運用チームとの基本的な連携機能が欠如していることによって、アジャイルの取り組みよって得られたすべての恩恵が完全に無に帰していることに気付いてからは、システム開発ライフサイクルに運用(ops)を組み込む新しい戦略を作り上げるために、チームを結成しました。このときにはまだ、DevOps という用語はありませんでしたが、この言葉に宿る精神は、そのときに、アジャイルを採用および実践した開発チームの中に確実に存在していました。多くの「アジャイル」チームは、同じように困難な状況下に置かれていました。開発チームは、ソフトウェアを迅速に開発するようになっており、実際にコードを本番環境にリリースするときに大きな障壁に直面していました。
開発者の何人かの同僚は、運用チームとの私が良好な関係を気づいており、その関係を活かして、両方のチーム間の橋渡しをするように提案しました。私は、自分に災いが降りかかること、折角運用チームと築いてきた関係を危険にさらすことを若干懸念していました。開発チームの権力闘争と誤解される恐れのあるアイデアによって、関係を傷つけたくありませんでした。そのため、この急進的なアイデアによって運用チームにアプローチする方法について、長い間懸命に考えました。頭の中で何度も会話をリハーサルしたことを覚えています。そして、対話の準備ができたと思ったときに、運用チームとの打ち合わせをスケジュールしました。不安は、打ち合わせの日が近づくにつれて大きくなっていきました。

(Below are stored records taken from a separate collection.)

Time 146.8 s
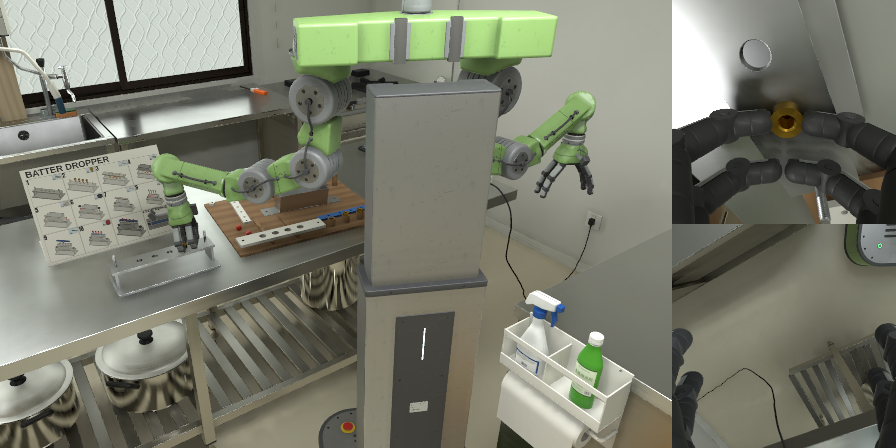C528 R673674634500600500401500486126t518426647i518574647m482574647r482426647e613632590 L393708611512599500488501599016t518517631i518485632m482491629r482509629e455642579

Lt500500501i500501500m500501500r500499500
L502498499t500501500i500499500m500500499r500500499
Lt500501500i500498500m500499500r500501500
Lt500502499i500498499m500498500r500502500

ついに、その日にやってきました。私は、自ら作った台本(何度もリハーサルした)に基づいて会話を始めました。本当に驚いたのですが、運用チームのマネージャーは、私に話をやめるように言った後で、運用チームが開発チームと同じスピード感で歩調を合わせるためにはどうしたらよいのかと質問してきたのです。このマネージャーは、開発チームが調整、品質、速度を向上し、成功を収めていることを、運用チームは見てきたことを説明しました。彼は、また、運用チームが、現在のプロセスがソフトウェアリリースを高速化するための大きな障害になっていることを認識していることも伝えてきました。これが運用チームの立場であり、運用チームは開発と運用のプロセスの両方を改善するために開発チームと喜んで協力したいと聞いて、私は本当に大喜びしました。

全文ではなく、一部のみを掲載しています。